Aujourd'hui
Widy Grego. 52 ans. Des bas-fonds de Sainte-Anne aux sommets du trail, le Guadeloupéen se raconte dans une biographie aussi sensible que débridée. Le fils de paysan, en transit à Poitiers, s’apprête à repartir sur son île, dans l’espoir d’y apporter un souffle nouveau.
Le plus souvent, il trimbale sa drôle de silhouette filiforme et rastafari dans la Grand-Rue. C’est là, dans un modeste studio, qu’il a élu domicile à des milliers de kilomètres de son repaire. Widy Grego. Un prénom et un nom qui ne laissent personne indifférent. Une allure, aussi. Le petit milieu de la course à pied connaît par cœur les foulées de ce surdoué du trail, capable de remporter la Jungle marathon, la TransMartinique, le Guadarun, mais aussi de s’aligner au départ de courses plus modestes…
Le bonhomme est souriant, avenant, prévenant. En un mot, épatant. D’autant qu’il a eu la riche idée de franchir le rubicond de l’introspection. Dans « Ma vie en diagonale », Widy se met à nu, détricote le fil de son existence. Son récit autobiographique se mêle avec bonheur au carnet de voyage de sa… « Diagonale des fous », édition 2013. À plusieurs reprises, le troisième d’une fratrie de neuf évoque sans retenue sa prime condition sociale. Cette famille pauvre de neuf enfants, qui n’aurait dû le conduire que « sur le chemin de l’alcool et de la drogue ». Extraits : « Je n’étais encore qu’un enfant quand j’ai dû faire face, pour la première fois, à ce sentiment d’exclusion qui a jalonné une grande partie de ma vie d’homme. Pour beaucoup de personnes, la misère est synonyme de marginalisation… »
Sept ans d’exil chez les rastafari
À dire vrai, Widy s’est battu toute sa vie contre la fatalité. Mais il aurait pu aussi lâcher prise devant la sclérose de la société guadeloupéenne. A l’école de foot de Sainte-Anne, en classe, au sein de la troupe de théâtre de l’Office municipal de la culture et des sports… A chaque fois, la même histoire. « Dès que tu entres dans la cour des grands, on te ramène à ta condition. Etre pauvre, c’est comme une condamnation ! » Le récit est touchant, jalonné d’anecdotes rocambolesques. Entre culture du manioc et cordonnerie, petits jobs et grandes échappées solitaires, le Guadeloupéen n’a jamais sombré, avec une force de caractère qui mérite le respect.

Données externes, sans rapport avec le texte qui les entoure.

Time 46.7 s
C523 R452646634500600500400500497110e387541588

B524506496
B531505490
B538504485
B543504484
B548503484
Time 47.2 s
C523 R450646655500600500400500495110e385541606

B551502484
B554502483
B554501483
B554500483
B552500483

En 91, sur l’île, peu de gens ont compris son exil de six ans dans une communauté rastafari. Ce fut pourtant un « retour aux sources », comme une purge salvatrice d’un passé tourmenté. « Le rastafarisme a une vraie signification. J’ai mené une vie saine, quasi-monacale. J’en suis sorti tellement plus fort ! » A sa sortie de la communauté, certains de ses proches ne l’ont même pas reconnu. Ses dreadlocks et sa longue barbe ont fait jaser à Saint-Anne. Qu’importe le regard des autres, lui avait trouvé sa raison d’être. D’une certaine manière, la course à pied a constitué son deuxième point d’équilibre. À 52 piges, après une décennie (2004-2014) d’épreuves à succès et une notoriété à l’avenant, Widy a pourtant décidé de « se poser ». Le 28 novembre, au côté de sa compagne Jackye, l’ultra-trailer s’envolera vers Pointe-à-Pitre.

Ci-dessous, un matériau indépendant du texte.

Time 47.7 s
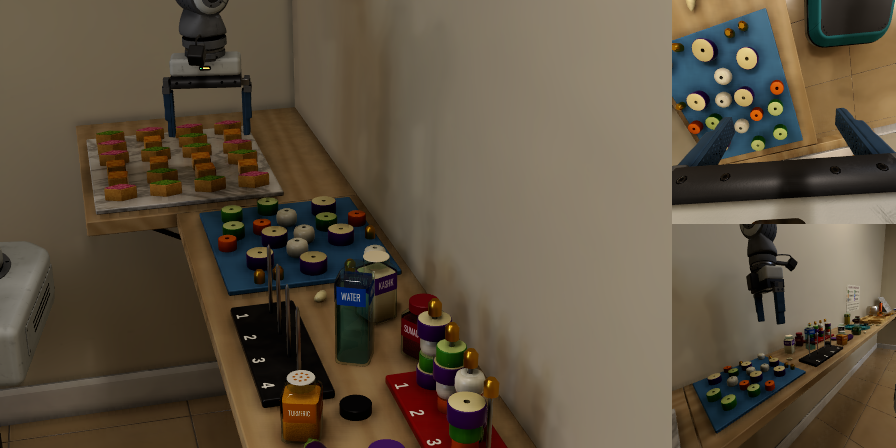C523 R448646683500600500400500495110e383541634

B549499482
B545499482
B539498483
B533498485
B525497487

Il refermera une parenthèse poitevine de trois ans, plus riche d’une double formation d’éducateur sportif et en tourisme vert. Son grand projet consiste à ouvrir un « glamping » à l’horizon 2017, tout en assurant la promotion du sport nature sur l’île. « Là-bas, on considère encore que le trail est un sport de blancs. Je veux changer cette image et permettre aux jeunes de s’élever. »
Dans son ouvrage, Widy évoque sans concession le racisme, les racines de la pauvreté, la bataille autour de la langue en Guadeloupe… Avec souvent des prises de position iconoclastes. Il assume son affranchissement aux règles de bienséance et avoue « ne pas avoir peur de l’accueil qu’on lui réservera ». Widy dérange (un peu) parce qu’il secoue le cocotier des clichés. Il laisse à d’autres la diagonale du flou.